How Bacteria Become Resistant to Antibiotics

Jennifer Ashton
Bacteria are responsible for illnesses such as gonorrhea, tuberculosis, cholera, syphilis, ear infections and other bacterial infections in the body. To kill bacteria doctors prescribe antibiotics that stop bacteria in their tracks. However, like the proverbial germ bacteria are hard to get rid of, especially as they are becoming resistant to the antibiotics that used to be able to kill them.

Antibiotics are compounds that kill bacteria in two ways: (1) antibiotics kill bacteria directly in a method known as bactericidal and (2) antibiotics kill bacteria by preventing them from growing and reproducing in a method known as bacteriostatic. Antibiotics achieve these methods in many ways. Antibiotics kill bacteria by blocking DNA and RNA synthesis, disrupting metabolic processes that bacteria thrive on, interfering with bacterial protein synthesis or by crippling the cell wall of bacteria.
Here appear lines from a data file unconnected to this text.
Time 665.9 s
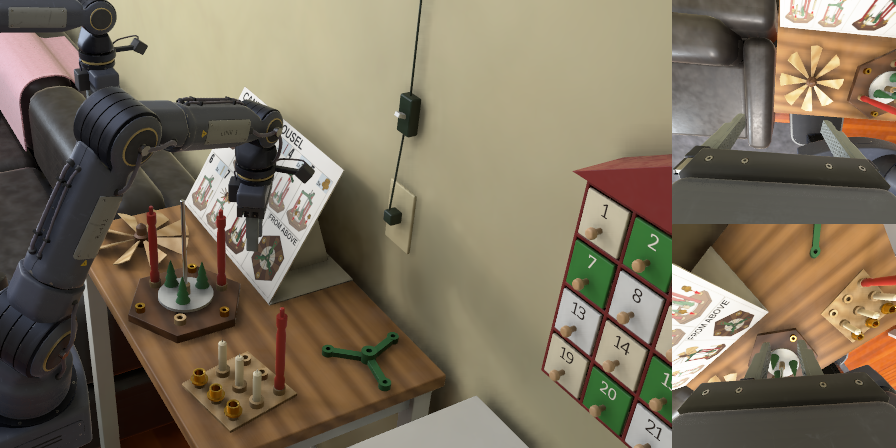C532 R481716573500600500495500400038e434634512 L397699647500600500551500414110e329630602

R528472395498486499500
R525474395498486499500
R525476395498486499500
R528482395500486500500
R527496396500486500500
Now, bacteria become resistant to antibiotics by preventing antibiotics from doing their jobs. Bacteria do this in many ways. Bacteria are becoming resistant to antibiotics because they prevent antibiotics from crippling their cell walls. Bacteria have found out that antibiotics attack their cells and destroy them by entering through a crippled cell wall. As a result, bacteria have developed stronger cell walls. In instances where antibiotics do happen to breach the cell walls of bacteria, those bacteria have learned to use energy from ATP to shoot antibiotics from their cells.
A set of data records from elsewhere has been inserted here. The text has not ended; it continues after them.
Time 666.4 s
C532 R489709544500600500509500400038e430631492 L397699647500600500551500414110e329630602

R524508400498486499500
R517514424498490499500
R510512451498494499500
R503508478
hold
Bacteria have also learned to become resistant to antibiotics by changing the shape of their cells, so that antibiotics can't find what it is they are targeting to kill. In a more offensive move, bacteria have become resistant to antibiotics by targeting, attacking and killing antibiotics.

But How Did Bacteria Get So Smart?

As specific antibiotics are developed to kill specific bacteria, bacteria being living organisms have adopted Darwin's idea of survival of the fittest. Bacteria have figured out that in order to survive they must take on new DNA that will make the specific antibiotic designed to kill them ineffective. Bacteria take on new DNA through transformation (bacterial sex), by scavenging for DNA remnants from dead bacteria, by taking on an extra chromosome and by picking up bacterial genes that jump form molecule to molecule.

But bacteria's ingenuity did not happen overnight or on its own. The survival-of-the-fittest stand taken by bacteria has much to do with how people use antibiotics over a prolonged period of time. The use of antibiotics in animal food production and agriculture and the commonplace abuse of antibiotics have contributed to the rise in bacterial antibiotic resistance. When we use antibiotics to prevent illness in animals food production and agriculture, and when we use antibiotics to treat viral infections such and colds and flu we help bacteria to resist antibiotics.